Headlines used words like “hopes,” “promise,” and “benefit.” But for consumers, at this point in time, it’s tough to see what the fuss is about.
Part of the answer may lie in our collective desperation for an effective treatment, as pointed out by Eric Topol, MD, on Twitter.
We’re so desperate for an #Alzheimers drug, that it’s front page @nytimes, even though it’s just less amyloid by imaging and many trial method/result wartshttps://t.co/Z2AujZbpmi by @PamBelluck pic.twitter.com/40AW6FALzA
— Eric Topol (@EricTopol) July 26, 2018
But another explanation is less benign and hinges on the huge financial stakes, not just for the two companies developing this particular drug but for others working on similar plaque-busters as well as makers of PET scans that detect plaque and research institutions that are trying to find a way to arrest the disease.

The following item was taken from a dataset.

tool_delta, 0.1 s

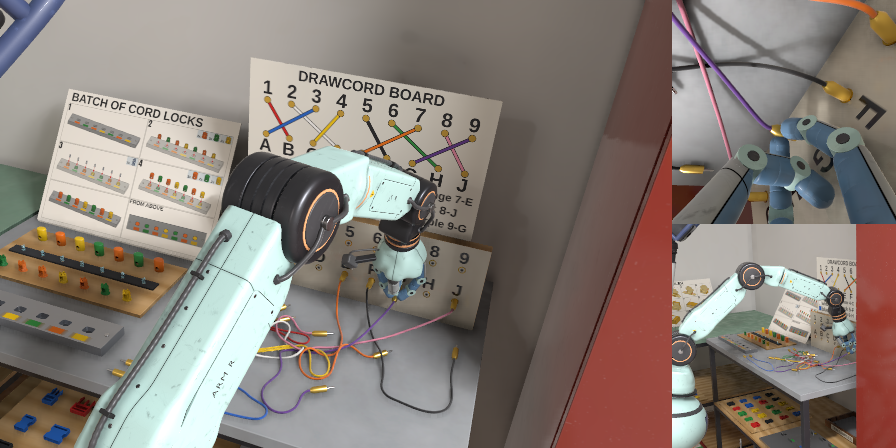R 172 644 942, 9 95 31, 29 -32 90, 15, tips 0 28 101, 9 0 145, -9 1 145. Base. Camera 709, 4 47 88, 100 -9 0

“I call it the Alzheimer’s industry complex,” said HealthNewsReview.org contributor Susan Molchan, MD, who has written about the push to promote brain scans and drugs to diagnose and treat Alzheimer’s. “It’s a potentially huge market and that’s why these companies, despite all the decades of failures, persist.”
Molchan, a psychiatrist and former clinical researcher at the NIH, said while many medical experts quoted in news stories aren’t part of the BAN2401 research, they or their institutions may receive funding from companies that stand to profit if a new Alzheimer’s treatment wins FDA approval.
Everyone wants a drug that will provide meaningful benefits to patients, but danger lurks in the enormous incentives to make marginal drugs seem more beneficial than they really are.
“There are other amyloid drugs out there. Once one gets approved, it will make it easier for others,” Molchan said.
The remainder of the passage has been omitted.